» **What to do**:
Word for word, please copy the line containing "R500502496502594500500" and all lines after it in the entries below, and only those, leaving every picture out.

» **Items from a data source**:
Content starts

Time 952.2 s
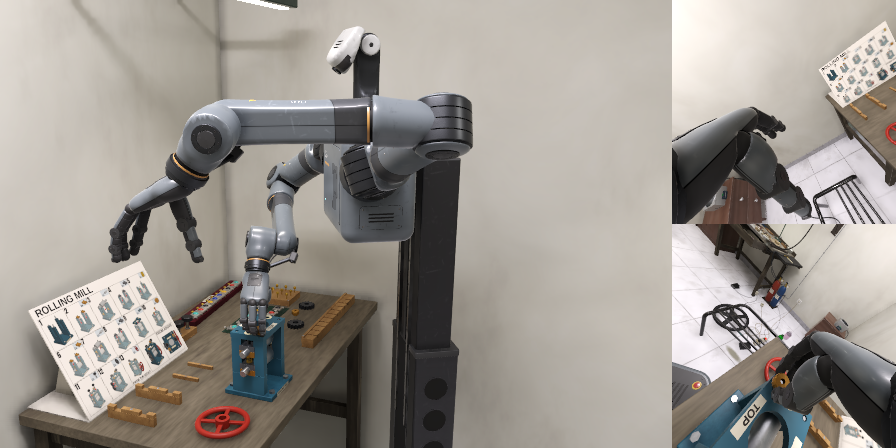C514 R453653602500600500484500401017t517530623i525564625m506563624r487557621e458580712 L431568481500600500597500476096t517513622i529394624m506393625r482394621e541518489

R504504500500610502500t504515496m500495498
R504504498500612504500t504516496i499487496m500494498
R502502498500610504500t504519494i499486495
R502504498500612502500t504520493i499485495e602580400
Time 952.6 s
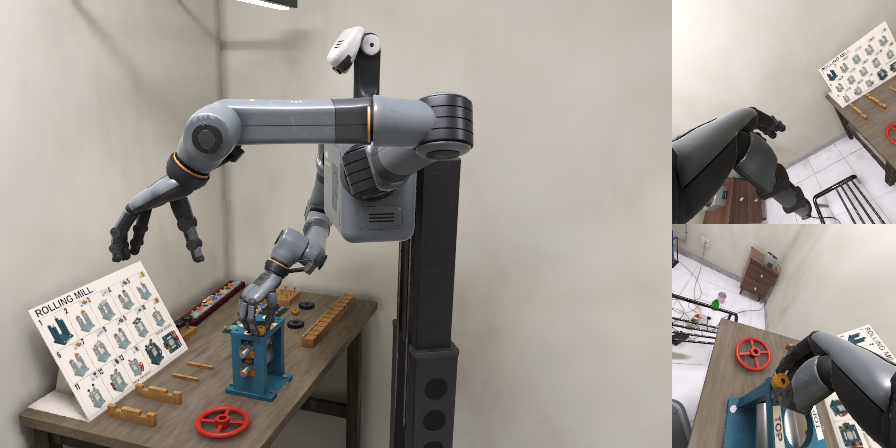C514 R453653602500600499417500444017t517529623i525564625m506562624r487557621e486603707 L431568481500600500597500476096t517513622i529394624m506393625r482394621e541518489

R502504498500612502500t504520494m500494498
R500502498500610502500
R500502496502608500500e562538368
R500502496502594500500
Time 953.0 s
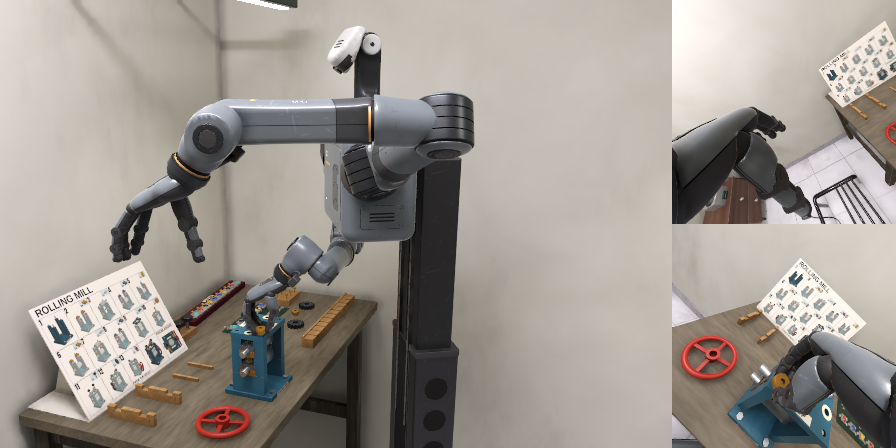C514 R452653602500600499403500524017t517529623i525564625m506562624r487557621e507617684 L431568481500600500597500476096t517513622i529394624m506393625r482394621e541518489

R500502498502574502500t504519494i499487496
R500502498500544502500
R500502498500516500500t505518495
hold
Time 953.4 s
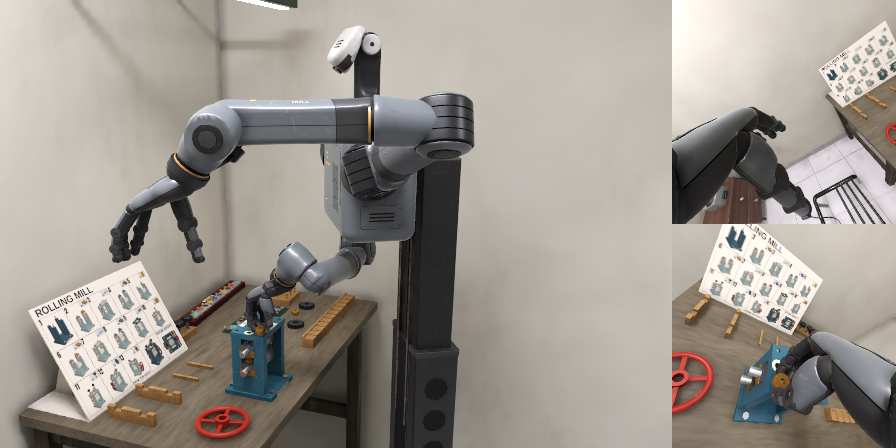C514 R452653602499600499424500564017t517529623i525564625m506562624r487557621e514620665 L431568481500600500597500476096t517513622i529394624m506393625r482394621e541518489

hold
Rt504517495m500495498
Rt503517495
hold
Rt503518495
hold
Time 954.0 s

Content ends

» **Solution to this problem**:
R500502496502594500500
Time 953.0 s
C514 R452653602500600499403500524017t517529623i525564625m506562624r487557621e507617684 L431568481500600500597500476096t517513622i529394624m506393625r482394621e541518489

R500502498502574502500t504519494i499487496
R500502498500544502500
R500502498500516500500t505518495
hold
Time 953.4 s
C514 R452653602499600499424500564017t517529623i525564625m506562624r487557621e514620665 L431568481500600500597500476096t517513622i529394624m506393625r482394621e541518489

hold
Rt504517495m500495498
Rt503517495
hold
Rt503518495
hold
Time 954.0 s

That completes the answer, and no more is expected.